CHROM | POS | PG0390.C |
---|---|---|
Pf3D7_01_v3 | 93157 | 0 |
Pf3D7_01_v3 | 94422 | 0 |
Pf3D7_01_v3 | 94459 | 0 |
Pf3D7_01_v3 | 94487 | 0 |
Warning
Flags -ref and -alt should not be used with -vcf.
- -forbidUpdateProp
- Forbid MCMC moves to update proportions.
- -forbidUpdateSingle
- Forbid MCMC moves to update single haplotype.
- -forbidUpdatePair
- Forbid MCMC moves to update pair haplotypes.
- -exportPostProb
- Save the posterior probabilities of the final iteration of all strains.
- -miss [float]
- Miss copying probability.
- -recomb [float]
- Constant recombination probability.
- -p [int]
- Output precision (default value 8).
- -c [float]
- Specify scaling parameter c, which reflects how much data is available (default value 100.0).
- -G [float]
- Specify scaling parameter for genetic map (default value of 20.0).
- -sigma [float]
- Specify the variance parameter for proportion estimation (default value of 5.0).
- -ibdSigma [flat]
- Specify the variance parameter for proportion estimation when IBD method is used (default value of 20.0).
- -initialHap [file]
- Specify initial haplotypes of deconvolution.
R utilities¶
Flags -vcf, -plaf, -ref, -alt, -exclude, -o usage are the same as DEploid
. Additionally, we have the following flags:
- -dEprefix [string]
- Prefix of
DEploid
output. - -inbreeding
- Painting haplotype inbreeding posterior probabilities.
- -ADFieldIndex
- The index of
AD
field (2 by default). - -filter.threshold [float]

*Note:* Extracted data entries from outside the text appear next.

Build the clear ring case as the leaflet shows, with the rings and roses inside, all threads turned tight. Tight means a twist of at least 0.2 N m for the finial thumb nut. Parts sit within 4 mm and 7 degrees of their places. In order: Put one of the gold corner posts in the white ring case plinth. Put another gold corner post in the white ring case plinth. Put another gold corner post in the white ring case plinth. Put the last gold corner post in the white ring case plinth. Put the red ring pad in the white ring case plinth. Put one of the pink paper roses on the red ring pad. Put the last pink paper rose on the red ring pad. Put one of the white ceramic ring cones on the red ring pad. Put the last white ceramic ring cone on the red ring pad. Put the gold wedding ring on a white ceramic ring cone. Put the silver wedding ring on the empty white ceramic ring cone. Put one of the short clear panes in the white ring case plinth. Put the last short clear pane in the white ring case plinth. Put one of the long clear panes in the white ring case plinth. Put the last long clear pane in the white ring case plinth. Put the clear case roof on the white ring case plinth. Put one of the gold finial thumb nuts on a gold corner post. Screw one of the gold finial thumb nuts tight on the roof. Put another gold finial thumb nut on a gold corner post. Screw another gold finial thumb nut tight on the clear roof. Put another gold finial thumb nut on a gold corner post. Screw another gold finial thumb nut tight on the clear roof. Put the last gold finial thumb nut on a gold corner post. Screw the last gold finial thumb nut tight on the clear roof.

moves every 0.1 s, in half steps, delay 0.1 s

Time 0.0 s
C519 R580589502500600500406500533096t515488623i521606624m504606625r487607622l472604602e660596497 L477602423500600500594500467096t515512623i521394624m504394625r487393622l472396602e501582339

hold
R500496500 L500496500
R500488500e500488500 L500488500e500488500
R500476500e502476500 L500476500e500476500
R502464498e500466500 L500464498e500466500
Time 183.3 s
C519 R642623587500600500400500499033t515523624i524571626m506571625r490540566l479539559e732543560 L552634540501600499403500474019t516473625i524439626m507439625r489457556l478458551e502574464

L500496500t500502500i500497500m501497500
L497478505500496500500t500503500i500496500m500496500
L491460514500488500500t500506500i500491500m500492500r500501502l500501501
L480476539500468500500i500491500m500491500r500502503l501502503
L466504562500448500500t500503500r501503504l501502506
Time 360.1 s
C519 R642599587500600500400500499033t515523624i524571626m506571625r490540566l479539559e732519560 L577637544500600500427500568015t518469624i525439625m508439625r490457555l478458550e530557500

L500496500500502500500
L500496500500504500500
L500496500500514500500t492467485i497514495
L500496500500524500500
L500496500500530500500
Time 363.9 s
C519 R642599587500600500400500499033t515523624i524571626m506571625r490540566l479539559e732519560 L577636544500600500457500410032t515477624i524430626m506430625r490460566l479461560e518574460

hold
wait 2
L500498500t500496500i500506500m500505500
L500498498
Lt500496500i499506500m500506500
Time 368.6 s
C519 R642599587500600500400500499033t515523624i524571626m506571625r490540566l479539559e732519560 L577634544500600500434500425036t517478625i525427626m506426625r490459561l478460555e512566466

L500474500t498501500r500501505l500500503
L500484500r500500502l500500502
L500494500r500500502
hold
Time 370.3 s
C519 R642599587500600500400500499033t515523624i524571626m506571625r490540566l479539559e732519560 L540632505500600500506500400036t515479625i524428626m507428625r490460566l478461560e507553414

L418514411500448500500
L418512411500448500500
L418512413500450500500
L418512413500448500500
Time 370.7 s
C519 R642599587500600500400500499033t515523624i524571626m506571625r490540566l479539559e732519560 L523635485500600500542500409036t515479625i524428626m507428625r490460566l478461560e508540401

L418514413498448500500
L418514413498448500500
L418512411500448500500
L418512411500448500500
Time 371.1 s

- Filtering threshold (0.995 by default).
- -filter.window [int]
- Filtering window (10 by default).
- Produce figures in pdf rather than png.
- -ibd
- Produce figures for IBD process.
- -ring
- Produce circular genome plots for WSAF and haplotype posterior painting probabilities.
Example of data exploration¶
Use our data exploration tools to investigate the data.
$ utilities/dataExplore.r -vcf data/exampleData/PG0390-C.eg.vcf.gz \
-plaf data/exampleData/labStrains.eg.PLAF.txt \
-o PG0390-C

- Figure on the top plot total allele counts across all markers. We use the threshold (red line) to identify markers with extremely high allele counts. Red crosses indicate markers that are filtered out.
- Figure on the left plots the alternative allele count against the reference allele count. As P. falciparum genomes are haploid, in clonal samples, one woule expect to see either alternative or reference allele at any sites. Heterozygous sites are indications of mixed infection.
- Figure in the middle is the histogram of the allele frequency within sample. Note that we exclude markers with WSAF strictly equal to 0s and 1s in the histogram.
- Figure on the right show allele frequency within sample, compare against the population average.